AI Prompting 101: Natural Language vs Danbooru Tags (plus Negative Prompts)

Prompting is just communicating intent to the model. Different model families respond better to different “dialects”:

Natural language prompting (plain English descriptions)
Danbooru-style prompting (comma-separated tags, common in anime/illustration models)

This guide is short and practical. For the natural-language section, the core structure is based on SergVidocq’s beginner guide. And if you want to see the kind of tagged images many anime models learn from, you can browse the Danbooru dataset here.

Part 1 — Natural language prompting (plain English)

The basic prompt “recipe” (layered, not magical)

Build your prompt like a stack of clear layers (adapted from the referenced article):

Main subject / scene
- “a young female wizard” (better than “girl”)
Action + context (what’s happening, where)
- “sitting on a rock, reading an ancient spellbook in an abandoned castle”
Descriptive adjectives (shape, mood, quality, vibe)
- “mysterious, detailed, cinematic”
Appearance details (clothes, pose, expression, unique traits)
- “purple hooded cloak, leather outfit with ornaments, focused expression”
Background / environment
- “floating magical particles, full moon behind ruined windows”
Style / medium
- “digital illustration”, “photo”, “pencil sketch”, “oil painting”, “3D render”
Lighting + color palette (optional but powerful)
- “dim moonlight, cool blue-purple tones”, “warm golden hour”
Logic + clarity
- Avoid contradictions and ambiguity (“red cat and blue dog”, not “cat and dog, red and blue”)

Tip from the referenced guide: English usually yields more predictable results, since a lot of training data and community prompting is English-first.

“Good vs bad” examples (natural language)

Too vague

girl, castle

Clear and structured

A young female wizard sitting on a rock, reading an ancient spellbook inside an abandoned castle. Purple hooded cloak, leather outfit with ornaments, calm focused expression. Floating magical particles, moonlight through broken windows. Digital illustration, high detail, cool blue-purple tones, soft rim lighting.
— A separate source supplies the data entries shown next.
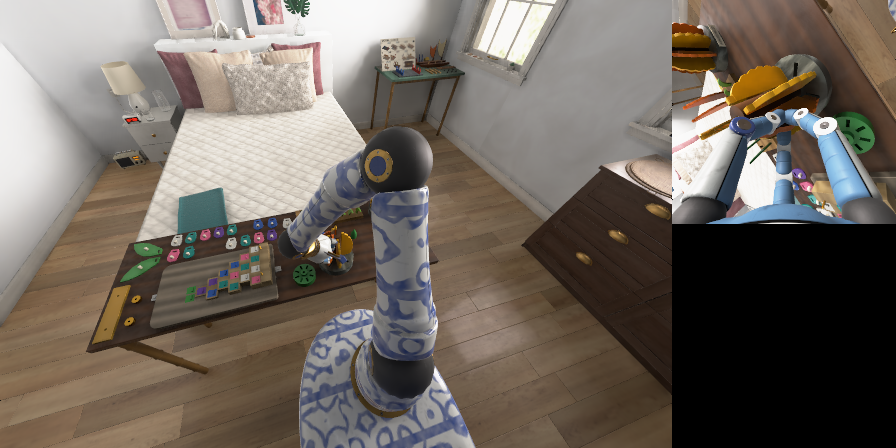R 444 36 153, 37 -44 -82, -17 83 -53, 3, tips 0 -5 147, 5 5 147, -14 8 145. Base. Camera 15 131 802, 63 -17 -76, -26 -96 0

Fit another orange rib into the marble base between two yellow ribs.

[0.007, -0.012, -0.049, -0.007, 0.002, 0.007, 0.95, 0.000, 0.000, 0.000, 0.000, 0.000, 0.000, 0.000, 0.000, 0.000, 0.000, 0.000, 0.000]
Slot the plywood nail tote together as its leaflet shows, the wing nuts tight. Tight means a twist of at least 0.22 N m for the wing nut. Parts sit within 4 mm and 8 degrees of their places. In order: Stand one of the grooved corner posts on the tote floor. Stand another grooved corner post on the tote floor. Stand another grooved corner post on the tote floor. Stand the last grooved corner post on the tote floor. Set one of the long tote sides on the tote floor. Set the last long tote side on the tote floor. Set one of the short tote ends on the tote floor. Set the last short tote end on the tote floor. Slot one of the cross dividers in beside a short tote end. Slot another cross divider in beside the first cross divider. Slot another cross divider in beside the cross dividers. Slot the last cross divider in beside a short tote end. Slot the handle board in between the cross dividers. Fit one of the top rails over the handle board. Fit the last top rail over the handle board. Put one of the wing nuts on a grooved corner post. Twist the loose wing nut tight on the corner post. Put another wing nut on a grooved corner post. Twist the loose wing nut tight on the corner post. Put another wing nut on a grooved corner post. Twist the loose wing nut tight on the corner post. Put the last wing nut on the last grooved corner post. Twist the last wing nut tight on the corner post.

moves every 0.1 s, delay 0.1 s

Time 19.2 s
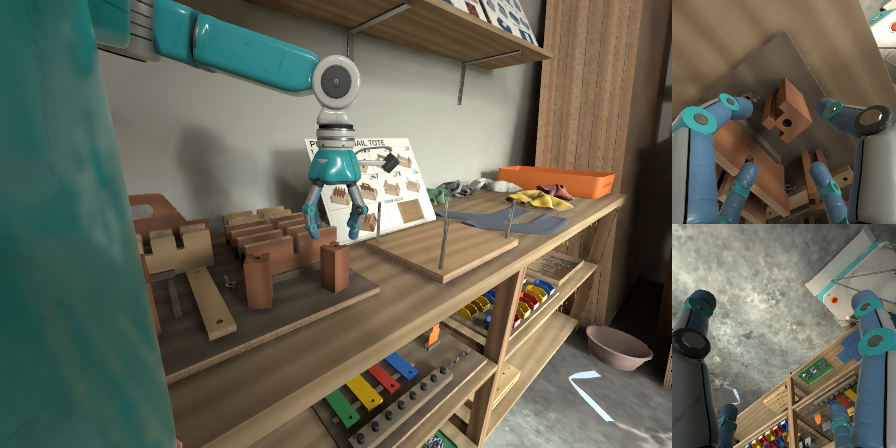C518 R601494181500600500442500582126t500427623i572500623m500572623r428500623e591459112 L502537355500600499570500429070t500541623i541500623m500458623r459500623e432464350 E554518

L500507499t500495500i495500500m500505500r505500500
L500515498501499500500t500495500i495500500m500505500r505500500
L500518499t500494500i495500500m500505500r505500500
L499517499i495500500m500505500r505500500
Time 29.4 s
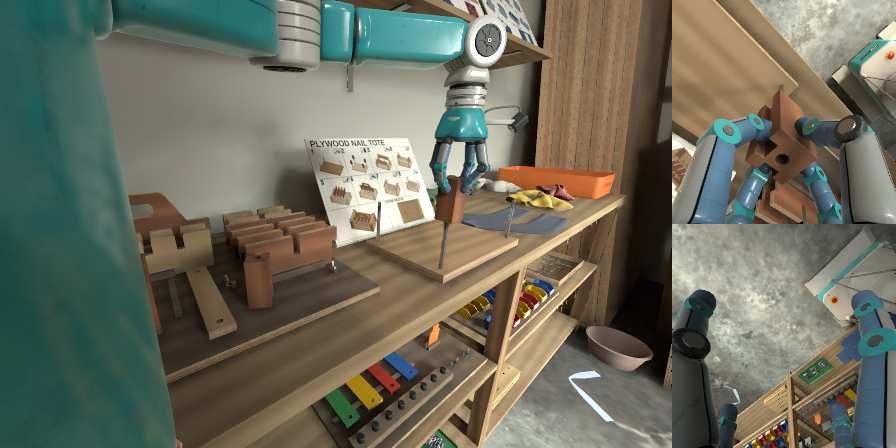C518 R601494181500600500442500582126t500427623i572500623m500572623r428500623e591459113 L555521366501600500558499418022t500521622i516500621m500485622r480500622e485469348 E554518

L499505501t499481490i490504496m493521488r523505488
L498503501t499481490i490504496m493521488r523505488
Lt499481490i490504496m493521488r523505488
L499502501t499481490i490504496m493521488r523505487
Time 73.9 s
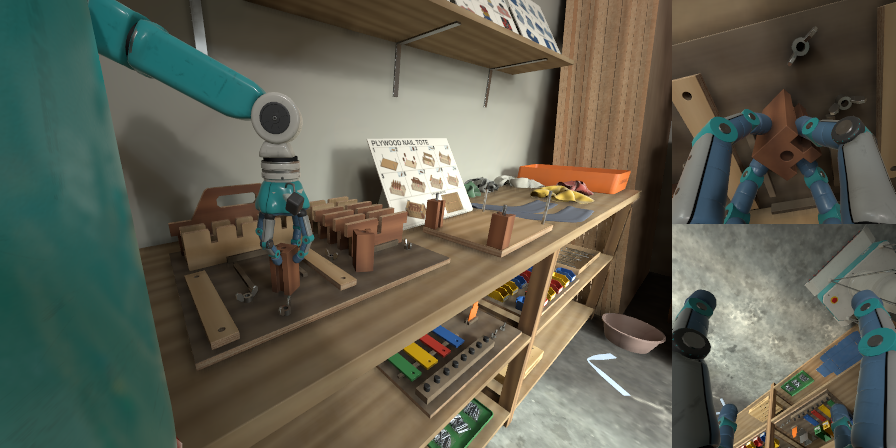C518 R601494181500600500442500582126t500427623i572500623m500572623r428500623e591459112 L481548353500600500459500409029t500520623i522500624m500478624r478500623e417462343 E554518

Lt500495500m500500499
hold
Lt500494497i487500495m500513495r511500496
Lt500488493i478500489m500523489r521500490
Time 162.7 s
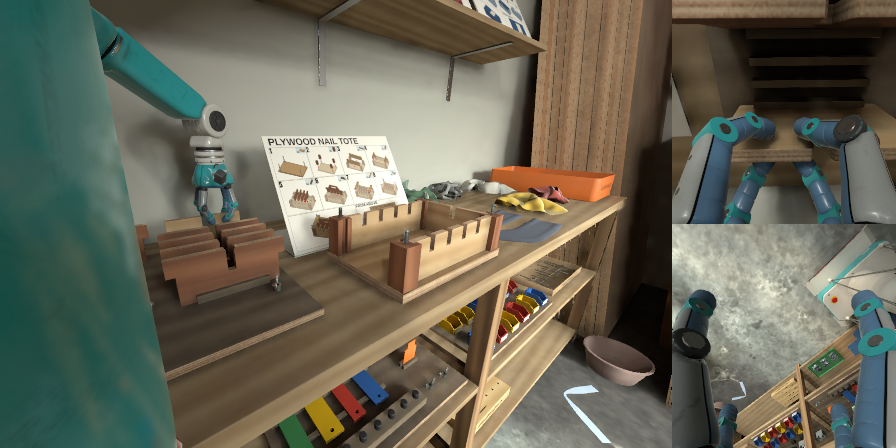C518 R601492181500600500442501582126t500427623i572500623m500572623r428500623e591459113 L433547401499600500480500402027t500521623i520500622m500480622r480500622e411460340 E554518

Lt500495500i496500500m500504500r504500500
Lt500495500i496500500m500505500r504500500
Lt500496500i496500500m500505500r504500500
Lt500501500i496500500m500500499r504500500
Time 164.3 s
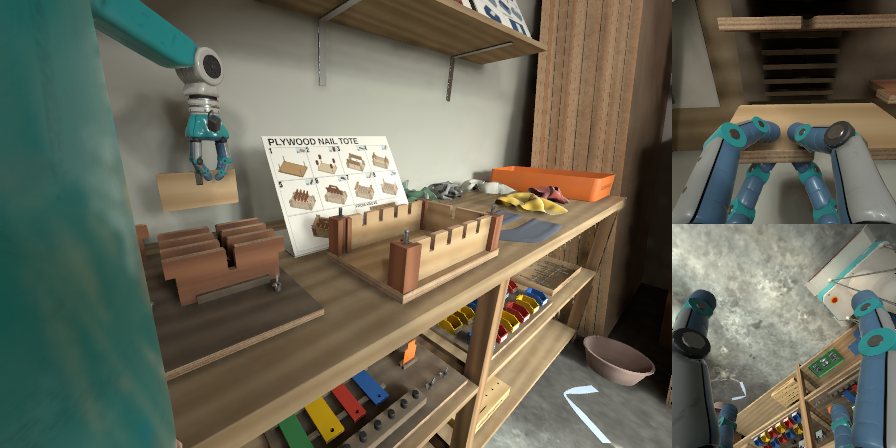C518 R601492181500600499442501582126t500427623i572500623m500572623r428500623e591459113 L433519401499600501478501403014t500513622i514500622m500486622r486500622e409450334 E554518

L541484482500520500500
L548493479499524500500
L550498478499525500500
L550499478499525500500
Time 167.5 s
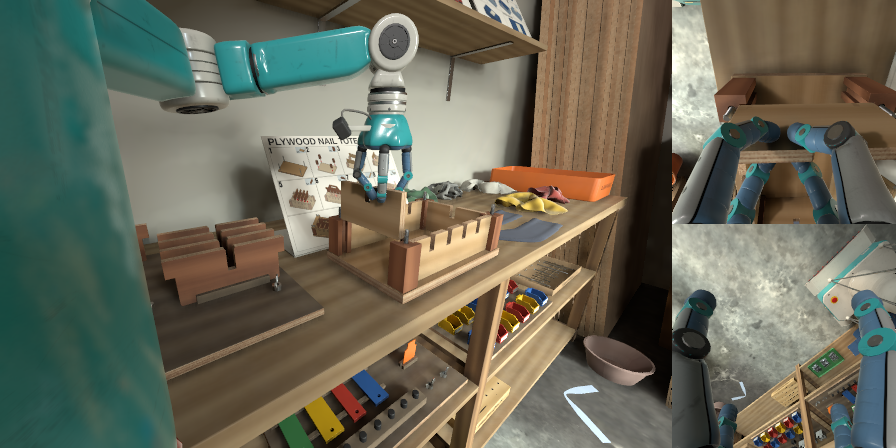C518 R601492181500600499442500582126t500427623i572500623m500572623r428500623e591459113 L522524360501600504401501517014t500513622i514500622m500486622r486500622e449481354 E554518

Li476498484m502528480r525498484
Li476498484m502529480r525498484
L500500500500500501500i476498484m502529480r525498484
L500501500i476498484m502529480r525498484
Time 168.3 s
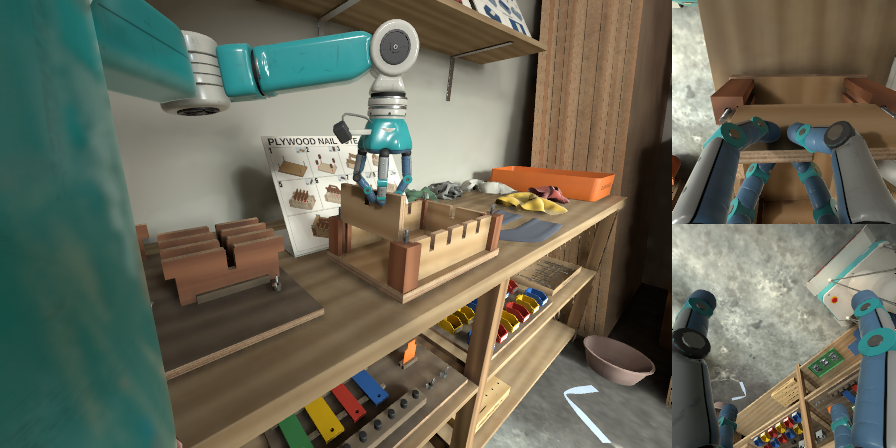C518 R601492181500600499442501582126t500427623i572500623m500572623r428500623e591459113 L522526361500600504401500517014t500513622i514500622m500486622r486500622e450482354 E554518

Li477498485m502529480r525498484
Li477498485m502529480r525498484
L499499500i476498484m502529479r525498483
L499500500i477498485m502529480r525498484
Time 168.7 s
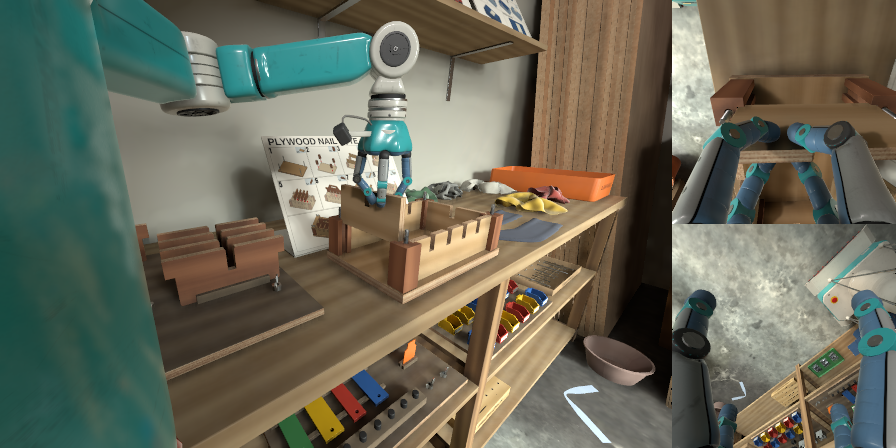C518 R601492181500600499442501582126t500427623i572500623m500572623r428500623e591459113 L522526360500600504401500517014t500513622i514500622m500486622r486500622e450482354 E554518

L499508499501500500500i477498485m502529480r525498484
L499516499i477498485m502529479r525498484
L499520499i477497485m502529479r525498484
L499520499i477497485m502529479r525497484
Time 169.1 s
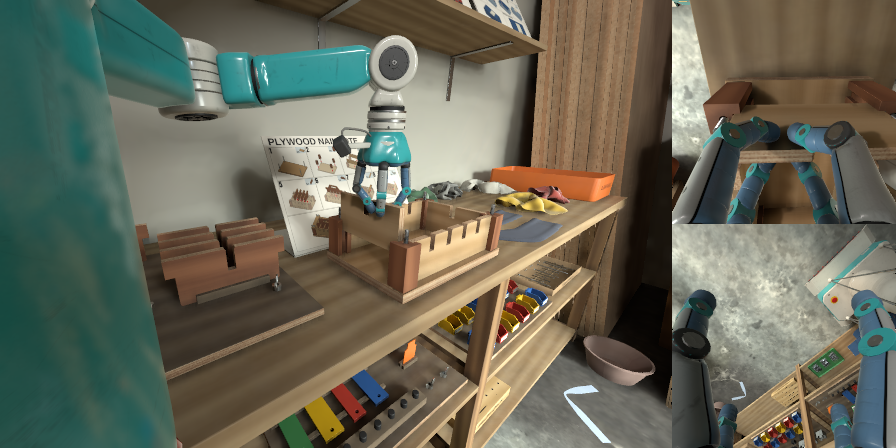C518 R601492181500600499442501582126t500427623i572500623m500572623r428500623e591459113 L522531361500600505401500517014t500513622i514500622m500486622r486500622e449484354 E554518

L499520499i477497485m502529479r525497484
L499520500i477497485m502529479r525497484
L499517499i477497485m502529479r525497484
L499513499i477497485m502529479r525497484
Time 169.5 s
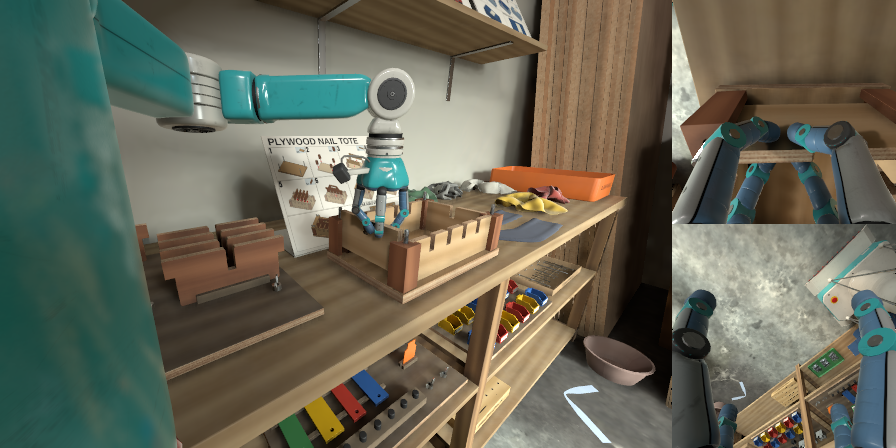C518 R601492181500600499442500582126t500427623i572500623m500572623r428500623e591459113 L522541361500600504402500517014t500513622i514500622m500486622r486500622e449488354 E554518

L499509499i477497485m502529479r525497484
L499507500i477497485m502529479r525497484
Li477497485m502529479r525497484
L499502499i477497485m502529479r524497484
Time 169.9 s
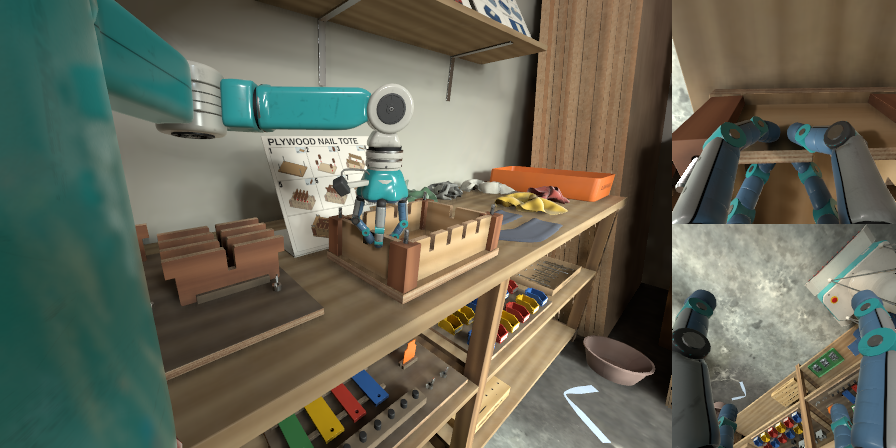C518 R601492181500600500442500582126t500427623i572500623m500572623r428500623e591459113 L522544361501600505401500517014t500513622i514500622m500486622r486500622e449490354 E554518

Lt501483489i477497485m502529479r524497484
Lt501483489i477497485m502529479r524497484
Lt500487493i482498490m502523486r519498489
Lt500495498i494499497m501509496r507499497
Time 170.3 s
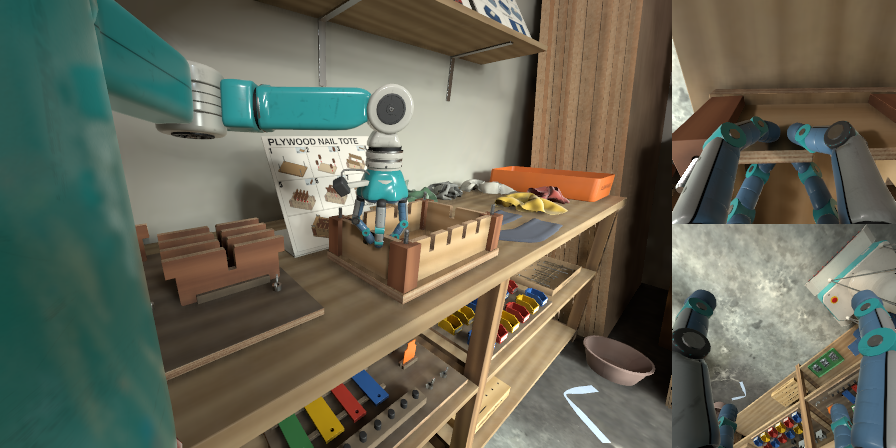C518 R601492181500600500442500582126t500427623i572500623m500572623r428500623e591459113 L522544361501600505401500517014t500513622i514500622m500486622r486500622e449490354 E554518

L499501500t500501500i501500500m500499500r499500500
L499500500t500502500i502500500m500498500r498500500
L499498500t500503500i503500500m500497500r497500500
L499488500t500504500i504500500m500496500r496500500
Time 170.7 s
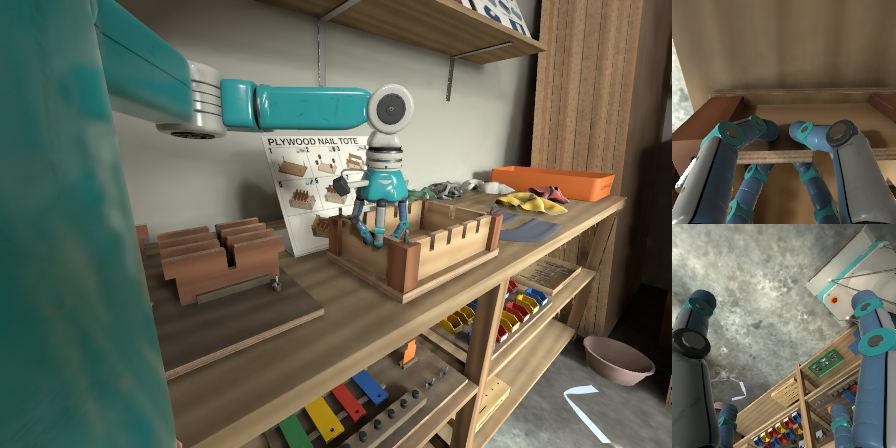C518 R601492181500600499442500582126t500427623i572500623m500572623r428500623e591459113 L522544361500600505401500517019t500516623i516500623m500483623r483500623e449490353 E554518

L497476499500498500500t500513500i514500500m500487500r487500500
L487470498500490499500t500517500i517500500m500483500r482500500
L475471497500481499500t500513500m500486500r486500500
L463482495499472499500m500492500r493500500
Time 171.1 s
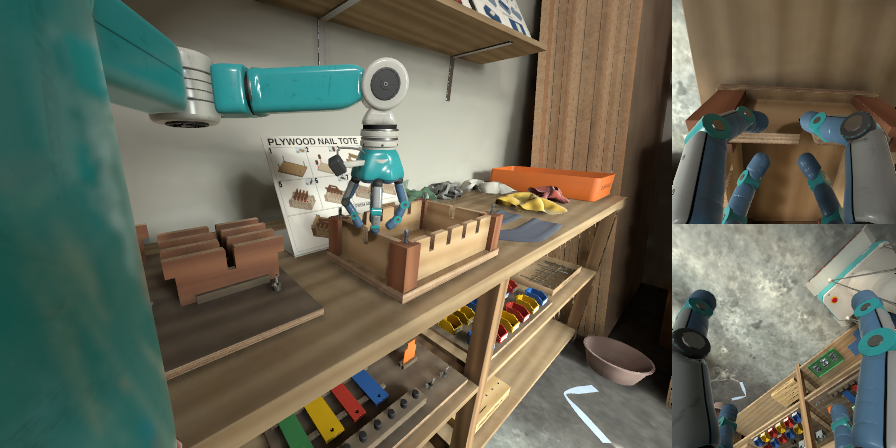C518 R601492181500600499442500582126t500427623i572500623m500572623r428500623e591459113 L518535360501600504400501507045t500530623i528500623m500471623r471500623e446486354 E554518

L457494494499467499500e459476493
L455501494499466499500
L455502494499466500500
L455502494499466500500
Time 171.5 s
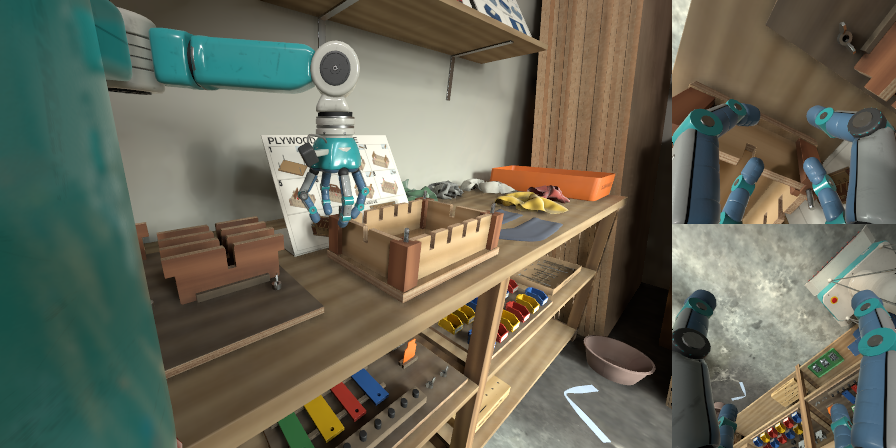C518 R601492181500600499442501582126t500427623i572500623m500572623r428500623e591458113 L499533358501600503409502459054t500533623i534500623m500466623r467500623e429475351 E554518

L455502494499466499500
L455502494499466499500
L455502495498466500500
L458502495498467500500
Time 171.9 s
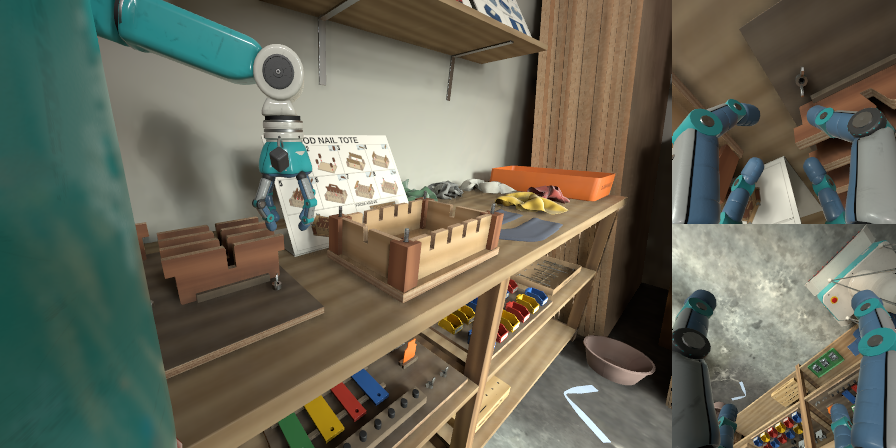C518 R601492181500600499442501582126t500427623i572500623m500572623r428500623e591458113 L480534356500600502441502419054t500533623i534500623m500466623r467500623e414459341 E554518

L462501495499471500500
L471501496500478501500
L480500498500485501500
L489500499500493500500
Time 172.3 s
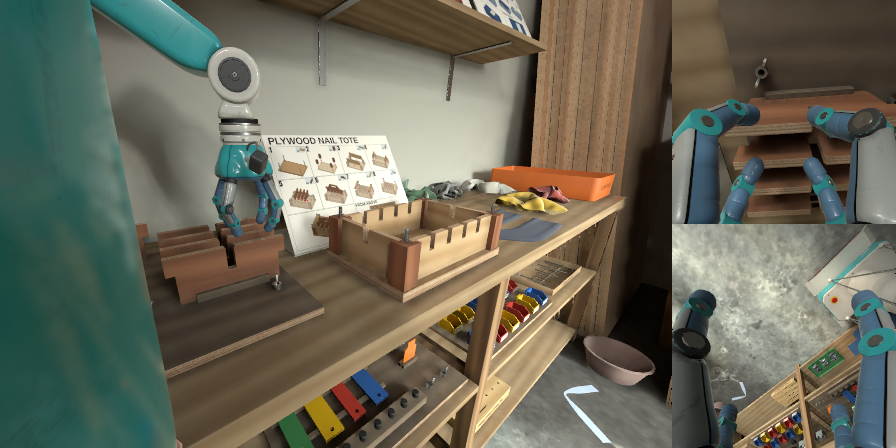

Small habits that improve results fast

Be specific about the subject (age, role, species, object type)
Put the “story” in one sentence (subject + action + place), then add details
Declare style explicitly if you care about it
Use lighting words when the mood matters (“candlelit”, “neon”, “overcast”, “studio lighting”)
Remove contradictions before adding more tokens

Part 2 — Danbooru-style prompting (tag prompts)

Danbooru-style prompts are typically:

comma-separated tags
often used by anime/illustration checkpoints trained on tag datasets
very “keyword-y” rather than sentence-y

What a tag prompt looks like

Example (anime-ish):

1girl, wizard, purple cloak, hood, spellbook, sitting, castle interior, moonlight, floating particles, detailed background, cinematic lighting, masterpiece

Common tag “categories”

You can think in buckets (you don’t need all of them):

Subject & count: 1girl, 1boy, 2girls, solo
Identity / archetype: wizard, knight, android
Appearance: purple cloak, hood, long hair, gloves
Pose / action: sitting, reading, looking at viewer
Environment: castle interior, night, moon
Lighting / mood: moonlight, rim light, dramatic lighting
Composition / camera: close-up, full body, wide shot, from above
Quality / style meta-tags (model-dependent): masterpiece, best quality, highly detailed

Tag prompting: practical rules

Use commas to separate concepts.
Prefer known tags (common words/tags the model likely learned).
Don’t overstuff: 15–40 strong tags often beats 200 noisy tags.
Order is less critical than it used to be, but you’ll still see people put “subject first, style/quality later.”

Mixing styles: hybrid prompting

Many modern workflows do:

a short natural-language core + a small set of tags Example:
a wizard reading in an abandoned castle, moonlight,
1girl, purple cloak, spellbook, castle interior, floating particles, cinematic lighting, detailed background

This is especially useful if:

you want the clarity of a sentence
but your model responds well to tags

Negative prompts (works for both styles)

A negative prompt says what you don’t want: artifacts, anatomy errors, unwanted styles, watermarks, etc.

What negatives are best for

Removing common junk: watermark, text, logo
Avoiding anatomy issues: extra fingers, extra limbs, bad hands
Preventing style drift: blurry, lowres, jpeg artifacts

Two good negative strategies

1) Minimal, focused negatives (recommended to start)

low quality, blurry, watermark, text, extra fingers, bad hands

Pros: less fighting with your positive prompt.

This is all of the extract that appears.